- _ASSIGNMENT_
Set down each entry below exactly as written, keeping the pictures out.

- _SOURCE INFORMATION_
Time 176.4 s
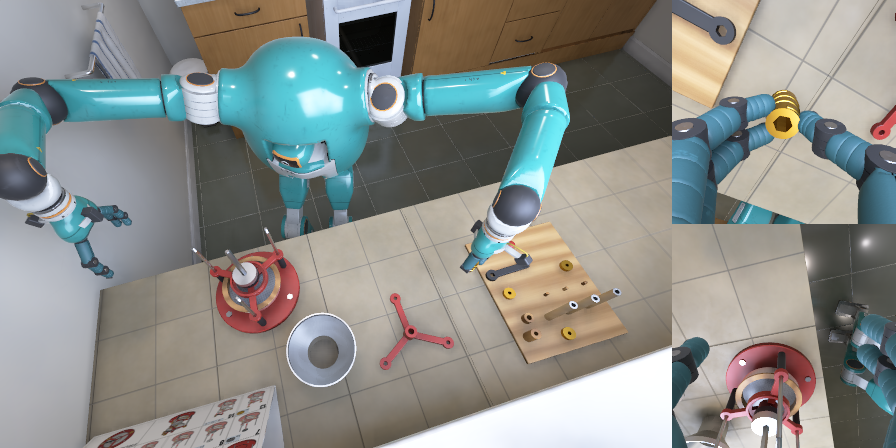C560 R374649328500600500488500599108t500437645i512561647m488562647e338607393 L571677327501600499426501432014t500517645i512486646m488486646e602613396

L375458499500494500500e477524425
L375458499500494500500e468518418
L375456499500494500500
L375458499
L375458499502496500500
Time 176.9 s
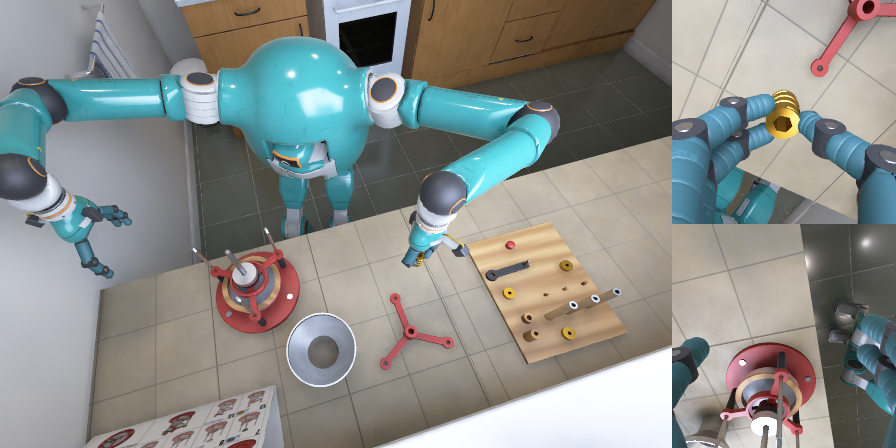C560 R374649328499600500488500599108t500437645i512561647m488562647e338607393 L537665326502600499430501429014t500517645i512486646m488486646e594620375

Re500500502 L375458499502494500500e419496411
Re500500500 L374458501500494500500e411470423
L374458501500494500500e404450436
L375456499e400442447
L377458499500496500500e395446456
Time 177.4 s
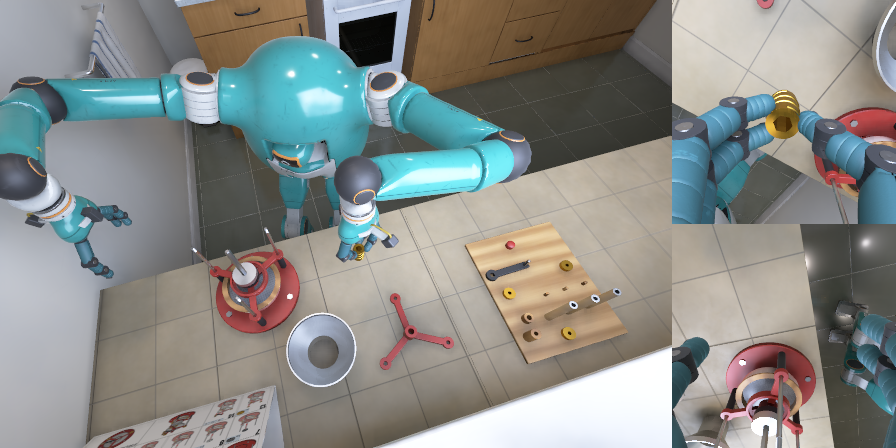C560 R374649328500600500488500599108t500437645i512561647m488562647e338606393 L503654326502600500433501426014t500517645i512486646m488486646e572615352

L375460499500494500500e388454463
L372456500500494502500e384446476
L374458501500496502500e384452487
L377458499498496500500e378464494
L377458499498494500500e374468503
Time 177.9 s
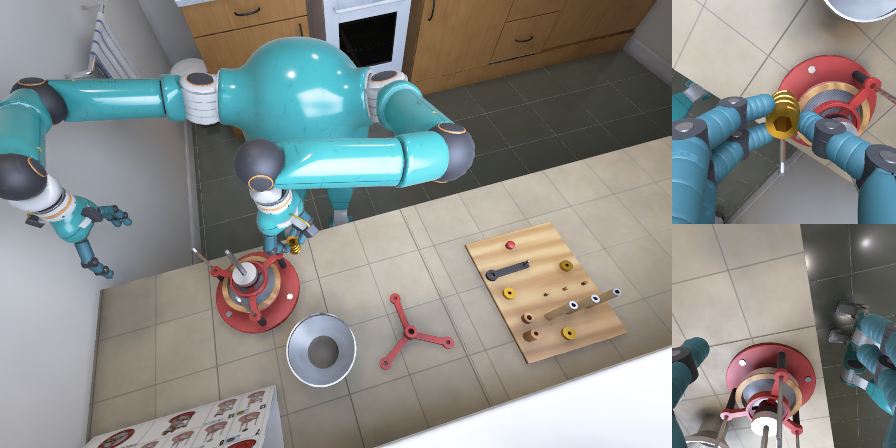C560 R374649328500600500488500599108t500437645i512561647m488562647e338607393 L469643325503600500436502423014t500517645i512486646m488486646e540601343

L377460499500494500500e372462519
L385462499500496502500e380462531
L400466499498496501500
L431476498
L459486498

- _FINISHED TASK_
Time 176.4 s
C560 R374649328500600500488500599108t500437645i512561647m488562647e338607393 L571677327501600499426501432014t500517645i512486646m488486646e602613396

L375458499500494500500e477524425
L375458499500494500500e468518418
L375456499500494500500
L375458499
L375458499502496500500
Time 176.9 s
C560 R374649328499600500488500599108t500437645i512561647m488562647e338607393 L537665326502600499430501429014t500517645i512486646m488486646e594620375

Re500500502 L375458499502494500500e419496411
Re500500500 L374458501500494500500e411470423
L374458501500494500500e404450436
L375456499e400442447
L377458499500496500500e395446456
Time 177.4 s
C560 R374649328500600500488500599108t500437645i512561647m488562647e338606393 L503654326502600500433501426014t500517645i512486646m488486646e572615352

L375460499500494500500e388454463
L372456500500494502500e384446476
L374458501500496502500e384452487
L377458499498496500500e378464494
L377458499498494500500e374468503
Time 177.9 s
C560 R374649328500600500488500599108t500437645i512561647m488562647e338607393 L469643325503600500436502423014t500517645i512486646m488486646e540601343

L377460499500494500500e372462519
L385462499500496502500e380462531
L400466499498496501500
L431476498
L459486498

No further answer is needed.